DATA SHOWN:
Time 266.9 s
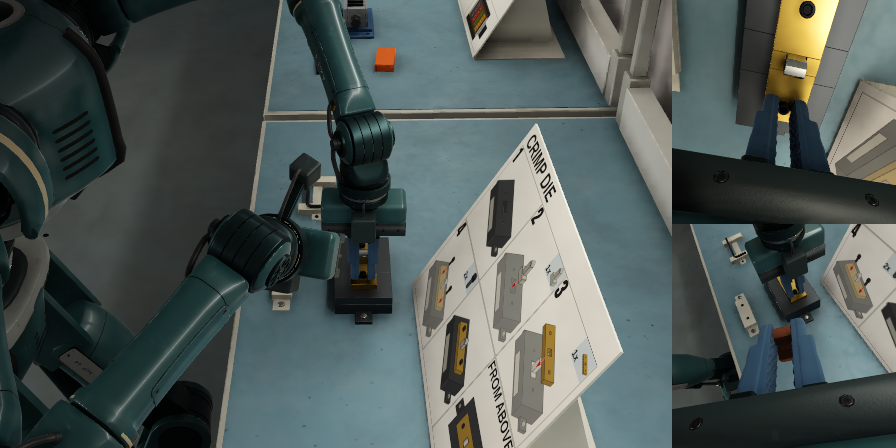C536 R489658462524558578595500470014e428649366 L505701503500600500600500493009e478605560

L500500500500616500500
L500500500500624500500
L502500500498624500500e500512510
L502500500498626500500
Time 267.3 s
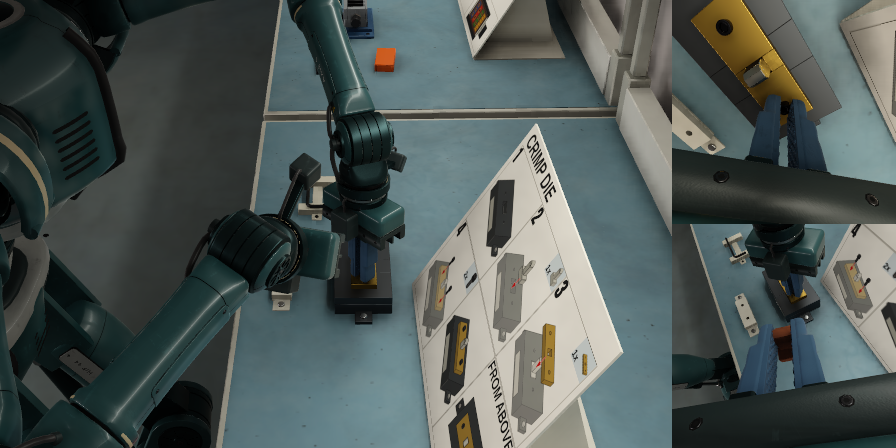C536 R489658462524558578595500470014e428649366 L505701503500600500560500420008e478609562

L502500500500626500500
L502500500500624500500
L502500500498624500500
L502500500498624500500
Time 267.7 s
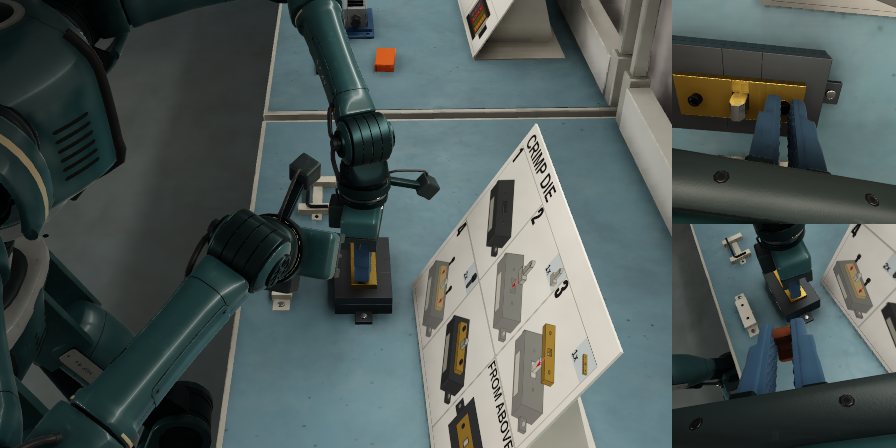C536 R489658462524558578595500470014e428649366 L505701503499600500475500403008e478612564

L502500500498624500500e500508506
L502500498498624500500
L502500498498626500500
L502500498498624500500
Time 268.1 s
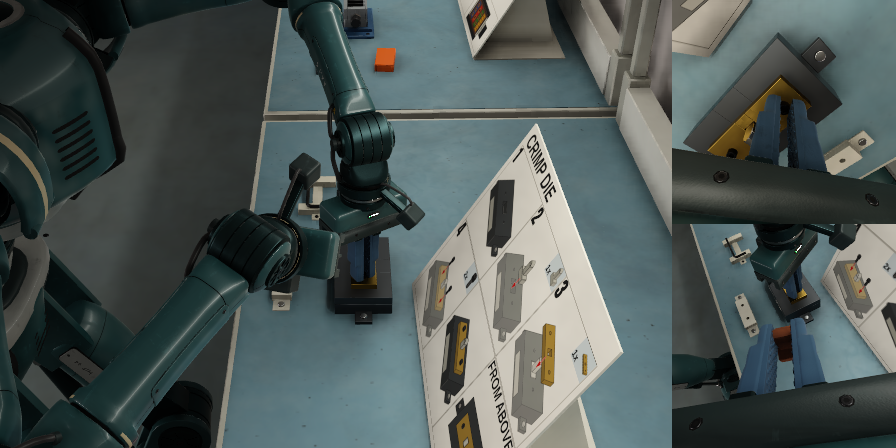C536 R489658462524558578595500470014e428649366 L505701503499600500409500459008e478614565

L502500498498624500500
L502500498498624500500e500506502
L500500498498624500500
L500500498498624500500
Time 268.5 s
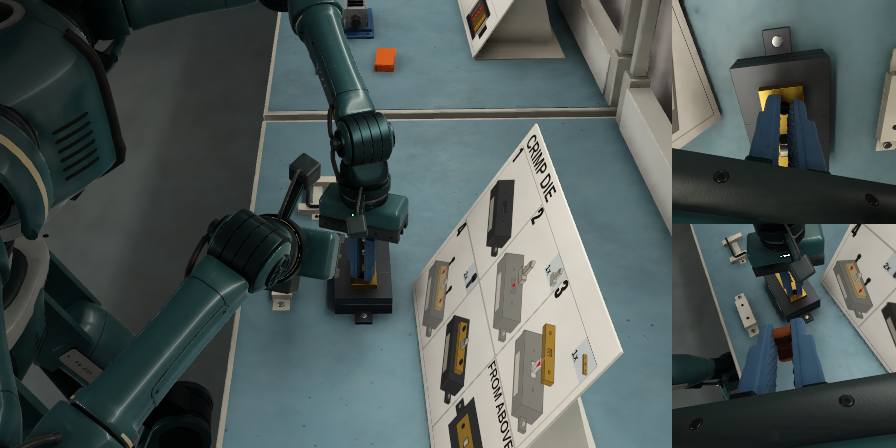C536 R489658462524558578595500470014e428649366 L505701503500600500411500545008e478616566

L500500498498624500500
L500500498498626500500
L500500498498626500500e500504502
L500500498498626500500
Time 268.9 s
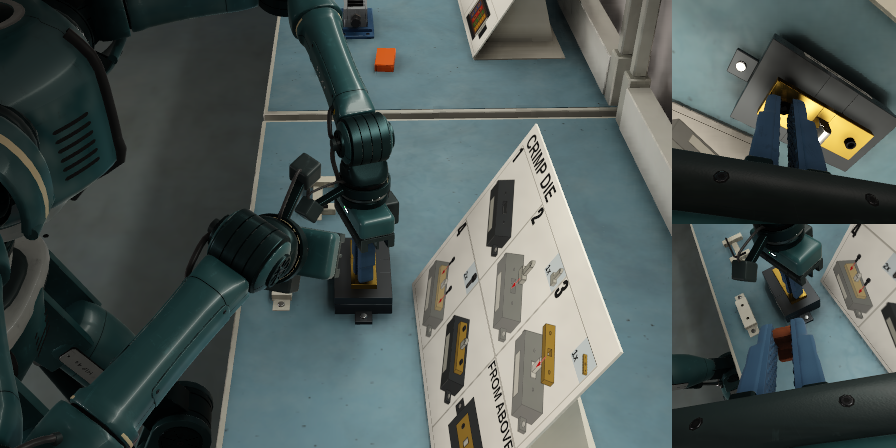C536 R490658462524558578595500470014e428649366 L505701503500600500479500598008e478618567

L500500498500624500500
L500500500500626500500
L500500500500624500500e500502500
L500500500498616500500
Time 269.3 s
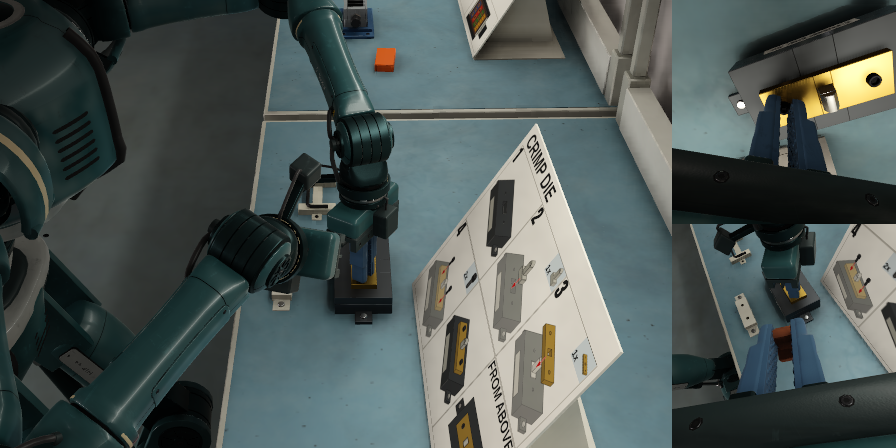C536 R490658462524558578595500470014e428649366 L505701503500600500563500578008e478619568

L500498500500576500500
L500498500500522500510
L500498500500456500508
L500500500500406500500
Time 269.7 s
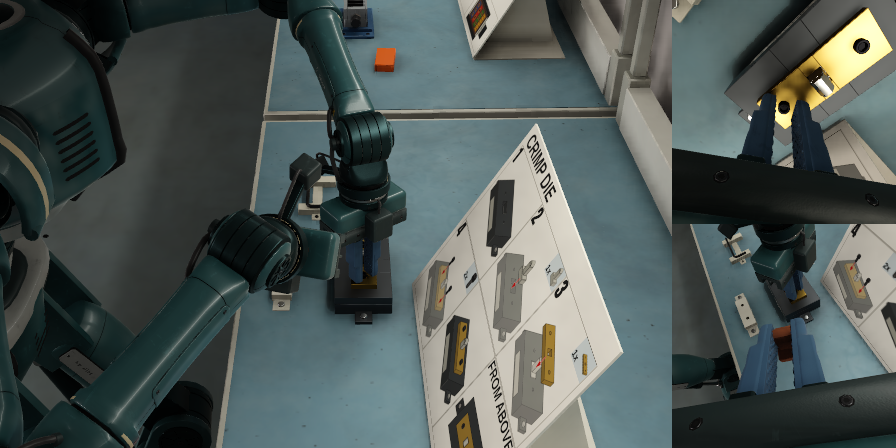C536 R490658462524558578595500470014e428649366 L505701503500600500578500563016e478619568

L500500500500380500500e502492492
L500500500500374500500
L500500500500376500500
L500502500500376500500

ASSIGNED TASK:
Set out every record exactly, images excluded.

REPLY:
Time 266.9 s
C536 R489658462524558578595500470014e428649366 L505701503500600500600500493009e478605560

L500500500500616500500
L500500500500624500500
L502500500498624500500e500512510
L502500500498626500500
Time 267.3 s
C536 R489658462524558578595500470014e428649366 L505701503500600500560500420008e478609562

L502500500500626500500
L502500500500624500500
L502500500498624500500
L502500500498624500500
Time 267.7 s
C536 R489658462524558578595500470014e428649366 L505701503499600500475500403008e478612564

L502500500498624500500e500508506
L502500498498624500500
L502500498498626500500
L502500498498624500500
Time 268.1 s
C536 R489658462524558578595500470014e428649366 L505701503499600500409500459008e478614565

L502500498498624500500
L502500498498624500500e500506502
L500500498498624500500
L500500498498624500500
Time 268.5 s
C536 R489658462524558578595500470014e428649366 L505701503500600500411500545008e478616566

L500500498498624500500
L500500498498626500500
L500500498498626500500e500504502
L500500498498626500500
Time 268.9 s
C536 R490658462524558578595500470014e428649366 L505701503500600500479500598008e478618567

L500500498500624500500
L500500500500626500500
L500500500500624500500e500502500
L500500500498616500500
Time 269.3 s
C536 R490658462524558578595500470014e428649366 L505701503500600500563500578008e478619568

L500498500500576500500
L500498500500522500510
L500498500500456500508
L500500500500406500500
Time 269.7 s
C536 R490658462524558578595500470014e428649366 L505701503500600500578500563016e478619568

L500500500500380500500e502492492
L500500500500374500500
L500500500500376500500
L500502500500376500500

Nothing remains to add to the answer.